Sabrina débarqua à ce moment-là et s'assit sur son bureau les yeux rivés à son téléphone. Elles s'étaient donc données le mot pour s'arroser ainsi. Marinette eut rapidement la nausée. Invasion de son territoire : code orange.

- Mais enfin ! Tu débarques, ma vieille ! C'est Adrien Agreste, le fils du grand styliste dont tu es pourtant fan, à ce qu'il paraît !

- Il est tellement génial ! Et c'est un mannequin de renommée internationale ! Avoue que tu es jalouse ! la pressa Chloé en se penchant vers elle.

Invasion de son territoire : code rouge.

Heureusement, Madame Bustier entra en classe, accompagné du nouvel arrivant.

- ADRICHOUUUUUUUUUUUUUUUUUUUUUUUU !

La fille du maire se précipita vers son ami d'enfance pour se jeter dans ses bras. Trop heureuse que cette dernière l'ait oublié, Marinette souffla un peu quand Sabrina suivit le mouvement. Quelqu'un avait dû oublié d'implanter la notion d'espace vital lors de la conception de Chloé et de Sabrina. Elle sentit venir les prémices d'une migraine. Génial.

- Salut Chloé, lui répondit-il, la voix un peu tendue.

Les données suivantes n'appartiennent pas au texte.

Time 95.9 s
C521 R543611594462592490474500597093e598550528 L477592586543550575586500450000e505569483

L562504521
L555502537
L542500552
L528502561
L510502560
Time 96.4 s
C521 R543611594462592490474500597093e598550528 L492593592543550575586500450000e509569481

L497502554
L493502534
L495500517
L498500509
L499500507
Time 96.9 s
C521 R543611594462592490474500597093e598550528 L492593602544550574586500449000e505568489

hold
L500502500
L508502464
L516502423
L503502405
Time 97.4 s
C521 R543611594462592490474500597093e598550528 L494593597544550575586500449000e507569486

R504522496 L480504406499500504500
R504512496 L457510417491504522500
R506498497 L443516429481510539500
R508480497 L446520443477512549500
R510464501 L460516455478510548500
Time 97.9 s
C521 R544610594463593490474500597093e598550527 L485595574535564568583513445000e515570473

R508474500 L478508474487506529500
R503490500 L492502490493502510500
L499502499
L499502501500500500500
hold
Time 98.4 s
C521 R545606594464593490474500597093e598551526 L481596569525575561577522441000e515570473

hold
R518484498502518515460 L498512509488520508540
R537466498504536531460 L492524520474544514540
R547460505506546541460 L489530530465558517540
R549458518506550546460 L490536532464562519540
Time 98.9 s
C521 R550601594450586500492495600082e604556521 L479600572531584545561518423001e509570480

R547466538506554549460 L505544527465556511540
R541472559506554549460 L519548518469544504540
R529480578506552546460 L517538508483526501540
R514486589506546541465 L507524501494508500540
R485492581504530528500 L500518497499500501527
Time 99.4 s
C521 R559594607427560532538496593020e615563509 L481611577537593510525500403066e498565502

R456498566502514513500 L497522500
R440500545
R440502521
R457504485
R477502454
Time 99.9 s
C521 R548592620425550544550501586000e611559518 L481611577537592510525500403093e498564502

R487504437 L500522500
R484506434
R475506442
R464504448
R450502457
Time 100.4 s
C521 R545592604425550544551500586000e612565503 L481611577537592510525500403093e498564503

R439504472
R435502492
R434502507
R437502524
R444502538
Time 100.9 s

Marinette dut avouer qu'elle était curieuse, elle avait déjà vu quelques publicités de lui. Le voir en vrai était quelque chose qui sortait de l'ordinaire. Il était plus grand qu'elle d'une demi-tête, plutôt mince. Quoi que... non, elle devait revoir l'évaluation de sa musculature. Il devait faire régulièrement du sport pour être aussi baraqué. Il avait les cheveux blonds sagement coiffés et les traits fins. Ce qui la surprit fut la couleur de ses yeux lorsqu'il les leva à la rencontre de ses camarades de classe.

Il décrocha doucement mais fermement Chloé pendant que leur professeur principal faisait les présentations.

Ses yeux étaient d'un vert magnifique. Lumineux et vif. Malgré la timidité qu'il dégageait, on sentait qu'il était très heureux à l'idée d'être ici et de les rejoindre.

Lorsque son regard balaya la classe, il accrocha le sien.

Elle en oublia de respirer.

Il se figea.

Le reste du monde avait cessé d'exister.